British/New Zealand writer

Chris Spence (born 8 June 1970) is a British / New Zealand author and advisor on climate change and other environmental issues. He has worked internationally on sustainable development, conservation, climate change, and health policy. In 2005, his first non-fiction book, Global Warming: Personal Solutions for a Healthy Planet, was published. More recent books include Rock Happy, a series of novels with dystopian and environmental themes (2021-2024). He co-wrote and co-edited Heroes of Environmental Diplomacy (2022), a non-fiction book on the roles of individuals in global diplomacy, with author and futurist Felix Dodds. In 2025, Spence and Dodds co-wrote Environmental Lobbying at the United Nations: A Guide to Protecting Our Planet, published by Routledge.

==Biography==
Spence was born in 1970 in the city of Wakefield in Yorkshire, England and grew up in nearby Bingley. His family moved to Wellington, New Zealand when he was 12, where he attended Wellington College and later Victoria University of Wellington, graduating with BA and MA degrees in political science and history.

==Career==
In the 1990s, Spence worked as a political researcher in the Labour Research Unit of the New Zealand parliament at the time when Helen Clark was leader of the Labour Party. He later worked as a journalist for Consumer magazine in New Zealand, where he won the TUANZ award for best article on technology. In 1997, Spence became the youngest ever executive director of the New Zealand Drug Foundation, a public health advocacy/education group.

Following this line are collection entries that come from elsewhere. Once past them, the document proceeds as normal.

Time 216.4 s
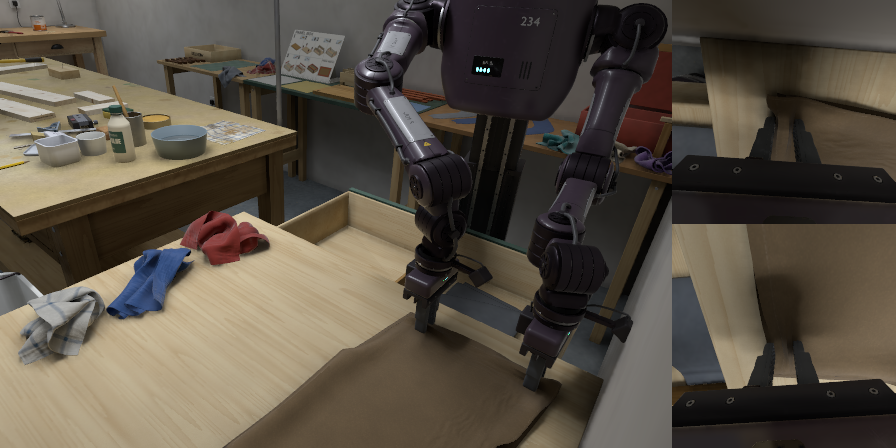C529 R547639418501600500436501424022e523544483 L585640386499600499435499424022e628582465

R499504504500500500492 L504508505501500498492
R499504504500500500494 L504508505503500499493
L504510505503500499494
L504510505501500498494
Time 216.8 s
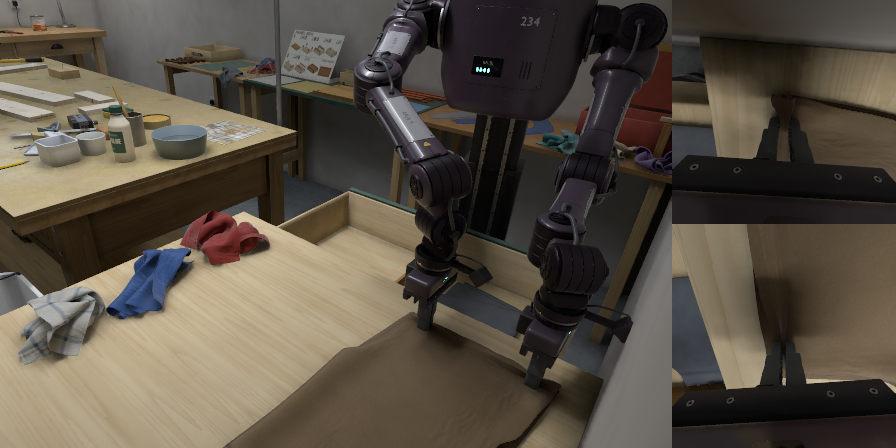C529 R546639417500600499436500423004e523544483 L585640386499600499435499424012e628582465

In 1998, Spence left New Zealand and eventually moved to New York, where his professional focus shifted to international diplomacy, particularly the United Nations negotiations on climate change and other environmental law issues. He worked as a consultant and advisor for a range of international organizations, including the International Institute for Sustainable Development (IISD) where he was recruited by Langston J. Goree VI (Kimo) the founder of the Earth Negotiations Bulletin.He also consulted for the United Nations Development Programme (UNDP). From 2005 to 2012, Spence was deputy director of IISD's Earth Negotiations Bulletin, leading teams of experts at many United Nations climate change negotiations and other meetings. In 2012, Spence moved to the West Coast to live in California.

In 2012, Spence joined the Golden Gate National Parks Conservancy in San Francisco, running their policy and innovation team and later becoming Executive Vice President for Strategy and Partnerships. In this role, he oversaw five departments and a large staff responsible for ensuring Golden Gate National Parks delivered inspiring programs and park experiences to the community. He left in 2018 to resume his writing, environmental consulting and musical interests with a new band, TDK.

Spence has authored and co-authored several books. His book Global Warming: Personal Solutions for a Healthy Planet was published in 2005. It drew from Spence's experiences with the International Institute for Sustainable Development, and took issue with the Bush Administration's climate change policies. Spence has also been published in the American British Business Magazine, the New York Daily News, and Discover magazine.

==Personal life==

Spence lives in northern California with his wife and three children, having previously lived in Dublin, Ireland, New York City, London, and Wellington, New Zealand. He is originally from Yorkshire, England. Spence returns regularly to New Zealand.